Myogenin expression is associated with a slow myofiber phenotype, and MyoD expression is associated with a fast myofiber phenotype. Hindlimb suspension (HS) will induce muscular atrophy, and a transition from a slow to fast myofiber phenotype in the rat soleus.

Hindlimb suspension will induce myofiber atrophy, and a slow to fast myofiber type transition with corresponding changes in myogenin and MyoD expression.

Myofiber phenotype was evaluated by electrophoretically separating the myosin heavy chain isoforms. Myogenin expression was evaluated by Northern analysis, while MyoD expression was evaluated by Northern analysis and semiquantitative RT-PCR.

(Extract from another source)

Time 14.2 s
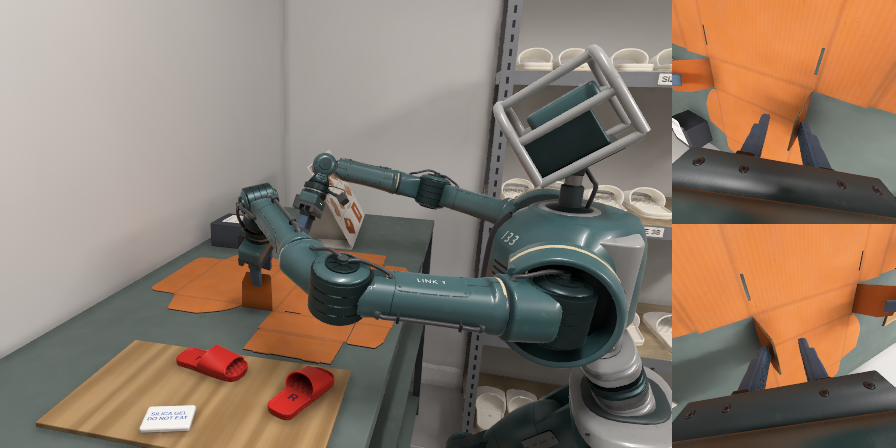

After 28 d of hindlimb suspension, there was significantly (p < 0.05) less myosin heavy chain Type IIA, and more (p < 0.05) myosin heavy chain Type IIX in the soleus muscles of hindlimb suspended rats compared with soleus muscles from weight-bearing (WB) rats. Although there was a shift to a faster myosin heavy chain phenotype in soleus muscles from hindlimb suspended rats, there was no change in myogenin expression, and MyoD expression was undetectable by Northern analysis. Semi-quantitative RT-PCR revealed an up-regulation of MyoD expression following 14 d of hindlimb suspension.

Myogenin expression levels do not change during the slow to fast myofiber phenotypic transition that occurs during hindlimb suspension; MyoD expression appears to increase at the same time as the phenotypic transition. Thus, MyoD expression or the Myogenin: MyoD mRNA ratio may be important in the phenotypic transition. Neither myogenin nor MyoD appear to play a critical role in the muscular atrophy that occurs during weightlessness.